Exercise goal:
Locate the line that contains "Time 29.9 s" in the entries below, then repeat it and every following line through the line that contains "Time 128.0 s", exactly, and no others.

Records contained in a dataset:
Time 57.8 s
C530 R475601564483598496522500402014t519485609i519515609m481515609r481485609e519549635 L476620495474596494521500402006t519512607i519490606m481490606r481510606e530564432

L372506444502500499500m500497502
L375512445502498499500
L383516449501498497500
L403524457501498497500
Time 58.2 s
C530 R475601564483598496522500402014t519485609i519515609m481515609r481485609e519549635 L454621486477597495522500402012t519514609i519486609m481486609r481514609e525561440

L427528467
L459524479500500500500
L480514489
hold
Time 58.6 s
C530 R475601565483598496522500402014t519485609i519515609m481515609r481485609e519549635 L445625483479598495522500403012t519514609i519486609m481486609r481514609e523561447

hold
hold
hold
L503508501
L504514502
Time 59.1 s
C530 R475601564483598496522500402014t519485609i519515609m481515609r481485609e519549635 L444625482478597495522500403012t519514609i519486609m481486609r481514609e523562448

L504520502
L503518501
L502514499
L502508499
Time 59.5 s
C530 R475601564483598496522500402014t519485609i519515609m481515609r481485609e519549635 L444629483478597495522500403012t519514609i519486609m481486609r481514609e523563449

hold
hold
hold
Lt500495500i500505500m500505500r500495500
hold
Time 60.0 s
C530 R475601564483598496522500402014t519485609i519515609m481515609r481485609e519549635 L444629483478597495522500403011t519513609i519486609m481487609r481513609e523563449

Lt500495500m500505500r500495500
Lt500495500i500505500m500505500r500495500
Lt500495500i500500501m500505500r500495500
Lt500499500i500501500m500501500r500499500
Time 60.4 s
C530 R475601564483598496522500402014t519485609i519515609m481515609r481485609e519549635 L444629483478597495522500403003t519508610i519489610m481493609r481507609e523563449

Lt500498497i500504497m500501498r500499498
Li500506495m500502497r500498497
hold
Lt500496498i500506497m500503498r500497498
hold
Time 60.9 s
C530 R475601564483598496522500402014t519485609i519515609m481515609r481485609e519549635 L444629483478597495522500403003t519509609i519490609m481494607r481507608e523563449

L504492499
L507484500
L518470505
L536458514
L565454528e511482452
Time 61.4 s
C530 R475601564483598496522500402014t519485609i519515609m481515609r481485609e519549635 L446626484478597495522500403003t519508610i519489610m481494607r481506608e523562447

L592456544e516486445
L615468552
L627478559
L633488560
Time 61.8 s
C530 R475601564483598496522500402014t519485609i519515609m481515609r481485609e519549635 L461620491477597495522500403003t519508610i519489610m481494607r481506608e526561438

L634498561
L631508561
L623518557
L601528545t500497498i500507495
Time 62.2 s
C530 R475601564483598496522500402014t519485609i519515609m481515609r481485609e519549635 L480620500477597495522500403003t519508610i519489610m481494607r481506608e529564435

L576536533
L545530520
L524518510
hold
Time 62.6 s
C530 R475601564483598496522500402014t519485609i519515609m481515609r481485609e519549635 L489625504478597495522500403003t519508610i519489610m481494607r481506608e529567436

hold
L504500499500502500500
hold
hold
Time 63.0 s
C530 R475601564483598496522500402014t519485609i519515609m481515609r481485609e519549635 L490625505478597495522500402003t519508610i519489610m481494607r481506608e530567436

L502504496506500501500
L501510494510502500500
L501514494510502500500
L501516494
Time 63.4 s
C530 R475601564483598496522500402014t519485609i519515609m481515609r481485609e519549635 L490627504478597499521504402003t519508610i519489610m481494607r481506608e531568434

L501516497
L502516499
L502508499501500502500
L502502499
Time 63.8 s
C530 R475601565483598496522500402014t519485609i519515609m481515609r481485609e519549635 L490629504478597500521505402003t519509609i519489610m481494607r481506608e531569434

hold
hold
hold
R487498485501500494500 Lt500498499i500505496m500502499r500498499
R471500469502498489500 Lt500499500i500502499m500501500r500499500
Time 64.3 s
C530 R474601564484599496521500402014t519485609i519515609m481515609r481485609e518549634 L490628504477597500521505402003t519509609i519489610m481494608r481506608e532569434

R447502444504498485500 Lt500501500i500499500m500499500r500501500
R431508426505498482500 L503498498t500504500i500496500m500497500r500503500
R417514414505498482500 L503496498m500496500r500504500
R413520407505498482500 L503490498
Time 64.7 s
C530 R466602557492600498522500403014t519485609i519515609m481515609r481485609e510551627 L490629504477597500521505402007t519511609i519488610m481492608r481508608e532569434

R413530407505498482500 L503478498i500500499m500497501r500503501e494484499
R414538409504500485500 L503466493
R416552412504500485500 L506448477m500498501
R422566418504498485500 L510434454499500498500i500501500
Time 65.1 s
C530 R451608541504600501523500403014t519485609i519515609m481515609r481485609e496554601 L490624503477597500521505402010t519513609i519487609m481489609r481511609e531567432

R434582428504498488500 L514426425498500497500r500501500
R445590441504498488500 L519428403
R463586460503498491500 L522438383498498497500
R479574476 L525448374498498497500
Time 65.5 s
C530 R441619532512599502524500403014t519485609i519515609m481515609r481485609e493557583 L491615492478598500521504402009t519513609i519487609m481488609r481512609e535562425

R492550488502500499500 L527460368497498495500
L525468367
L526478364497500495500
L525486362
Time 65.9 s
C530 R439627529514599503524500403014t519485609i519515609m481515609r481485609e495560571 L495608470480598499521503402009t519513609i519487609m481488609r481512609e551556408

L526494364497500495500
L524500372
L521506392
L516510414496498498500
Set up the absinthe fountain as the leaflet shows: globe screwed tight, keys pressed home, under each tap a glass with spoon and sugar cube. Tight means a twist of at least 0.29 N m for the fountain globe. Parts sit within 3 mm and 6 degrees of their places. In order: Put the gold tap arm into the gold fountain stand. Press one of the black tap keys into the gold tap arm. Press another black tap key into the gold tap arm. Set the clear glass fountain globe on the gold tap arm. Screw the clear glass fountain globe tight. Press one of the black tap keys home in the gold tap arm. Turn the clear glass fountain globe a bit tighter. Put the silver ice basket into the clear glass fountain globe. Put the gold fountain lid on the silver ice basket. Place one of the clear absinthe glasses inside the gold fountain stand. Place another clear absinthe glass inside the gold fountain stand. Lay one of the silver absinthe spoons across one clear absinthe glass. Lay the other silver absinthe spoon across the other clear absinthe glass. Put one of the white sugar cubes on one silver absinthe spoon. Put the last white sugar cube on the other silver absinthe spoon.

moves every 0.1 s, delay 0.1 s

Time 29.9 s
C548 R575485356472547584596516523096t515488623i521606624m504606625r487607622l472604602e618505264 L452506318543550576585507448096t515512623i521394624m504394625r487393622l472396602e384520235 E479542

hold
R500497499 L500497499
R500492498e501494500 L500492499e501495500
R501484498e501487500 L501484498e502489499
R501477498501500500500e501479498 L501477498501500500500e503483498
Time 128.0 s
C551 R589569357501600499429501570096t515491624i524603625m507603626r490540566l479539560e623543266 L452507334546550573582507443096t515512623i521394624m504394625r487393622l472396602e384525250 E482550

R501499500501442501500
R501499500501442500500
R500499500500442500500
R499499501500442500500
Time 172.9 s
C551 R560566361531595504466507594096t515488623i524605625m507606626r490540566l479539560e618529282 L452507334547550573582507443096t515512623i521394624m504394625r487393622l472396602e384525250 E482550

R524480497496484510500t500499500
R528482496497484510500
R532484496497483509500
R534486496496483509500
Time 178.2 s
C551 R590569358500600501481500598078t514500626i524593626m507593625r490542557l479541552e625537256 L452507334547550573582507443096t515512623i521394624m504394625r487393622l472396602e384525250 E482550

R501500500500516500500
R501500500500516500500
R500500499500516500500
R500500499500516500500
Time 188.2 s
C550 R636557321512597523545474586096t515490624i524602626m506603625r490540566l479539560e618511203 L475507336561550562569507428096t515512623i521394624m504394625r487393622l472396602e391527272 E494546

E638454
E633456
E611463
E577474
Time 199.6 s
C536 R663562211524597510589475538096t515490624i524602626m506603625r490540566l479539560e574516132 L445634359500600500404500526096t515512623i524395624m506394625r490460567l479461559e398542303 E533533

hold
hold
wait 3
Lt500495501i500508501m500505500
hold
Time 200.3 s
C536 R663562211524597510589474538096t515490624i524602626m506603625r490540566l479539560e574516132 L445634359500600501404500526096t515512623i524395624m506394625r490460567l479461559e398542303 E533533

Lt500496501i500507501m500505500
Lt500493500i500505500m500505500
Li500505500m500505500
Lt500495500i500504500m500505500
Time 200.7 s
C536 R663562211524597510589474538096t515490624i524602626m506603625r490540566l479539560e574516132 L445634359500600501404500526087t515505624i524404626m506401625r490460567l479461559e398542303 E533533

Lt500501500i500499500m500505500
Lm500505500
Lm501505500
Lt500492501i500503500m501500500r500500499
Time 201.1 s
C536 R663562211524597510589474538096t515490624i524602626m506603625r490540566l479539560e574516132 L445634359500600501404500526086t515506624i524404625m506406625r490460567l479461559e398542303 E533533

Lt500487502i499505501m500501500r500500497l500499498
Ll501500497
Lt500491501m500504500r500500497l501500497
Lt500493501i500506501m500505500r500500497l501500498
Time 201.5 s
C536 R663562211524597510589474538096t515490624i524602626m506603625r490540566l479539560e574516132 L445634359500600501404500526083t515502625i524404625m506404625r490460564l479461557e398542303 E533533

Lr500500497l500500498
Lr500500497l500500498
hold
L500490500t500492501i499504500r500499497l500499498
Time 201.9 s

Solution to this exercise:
Time 29.9 s
C548 R575485356472547584596516523096t515488623i521606624m504606625r487607622l472604602e618505264 L452506318543550576585507448096t515512623i521394624m504394625r487393622l472396602e384520235 E479542

hold
R500497499 L500497499
R500492498e501494500 L500492499e501495500
R501484498e501487500 L501484498e502489499
R501477498501500500500e501479498 L501477498501500500500e503483498
Time 128.0 s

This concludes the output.